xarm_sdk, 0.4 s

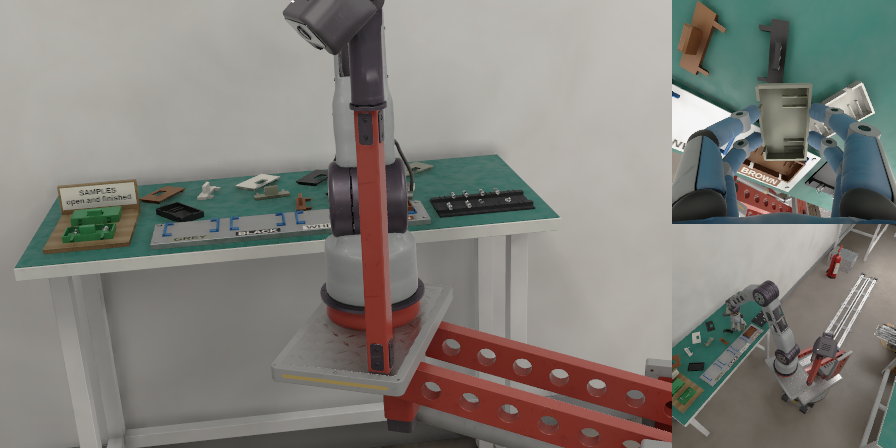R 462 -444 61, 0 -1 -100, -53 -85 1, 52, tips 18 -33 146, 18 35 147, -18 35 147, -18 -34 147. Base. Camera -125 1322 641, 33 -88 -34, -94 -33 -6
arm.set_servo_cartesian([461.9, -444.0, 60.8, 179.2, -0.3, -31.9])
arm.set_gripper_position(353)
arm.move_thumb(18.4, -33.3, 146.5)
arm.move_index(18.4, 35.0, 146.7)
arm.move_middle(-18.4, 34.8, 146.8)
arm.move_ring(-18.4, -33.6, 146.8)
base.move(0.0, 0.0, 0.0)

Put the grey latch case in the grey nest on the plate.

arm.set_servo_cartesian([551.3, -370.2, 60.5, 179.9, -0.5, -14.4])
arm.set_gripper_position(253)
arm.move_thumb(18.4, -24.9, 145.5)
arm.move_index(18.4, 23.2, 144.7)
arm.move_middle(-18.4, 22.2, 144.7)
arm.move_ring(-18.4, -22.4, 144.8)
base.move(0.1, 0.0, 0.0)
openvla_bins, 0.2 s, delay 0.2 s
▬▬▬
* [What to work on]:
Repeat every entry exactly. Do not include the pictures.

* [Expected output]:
xarm_sdk, 0.4 s

R 462 -444 61, 0 -1 -100, -53 -85 1, 52, tips 18 -33 146, 18 35 147, -18 35 147, -18 -34 147. Base. Camera -125 1322 641, 33 -88 -34, -94 -33 -6
arm.set_servo_cartesian([461.9, -444.0, 60.8, 179.2, -0.3, -31.9])
arm.set_gripper_position(353)
arm.move_thumb(18.4, -33.3, 146.5)
arm.move_index(18.4, 35.0, 146.7)
arm.move_middle(-18.4, 34.8, 146.8)
arm.move_ring(-18.4, -33.6, 146.8)
base.move(0.0, 0.0, 0.0)

Put the grey latch case in the grey nest on the plate.

arm.set_servo_cartesian([551.3, -370.2, 60.5, 179.9, -0.5, -14.4])
arm.set_gripper_position(253)
arm.move_thumb(18.4, -24.9, 145.5)
arm.move_index(18.4, 23.2, 144.7)
arm.move_middle(-18.4, 22.2, 144.7)
arm.move_ring(-18.4, -22.4, 144.8)
base.move(0.1, 0.0, 0.0)
openvla_bins, 0.2 s, delay 0.2 s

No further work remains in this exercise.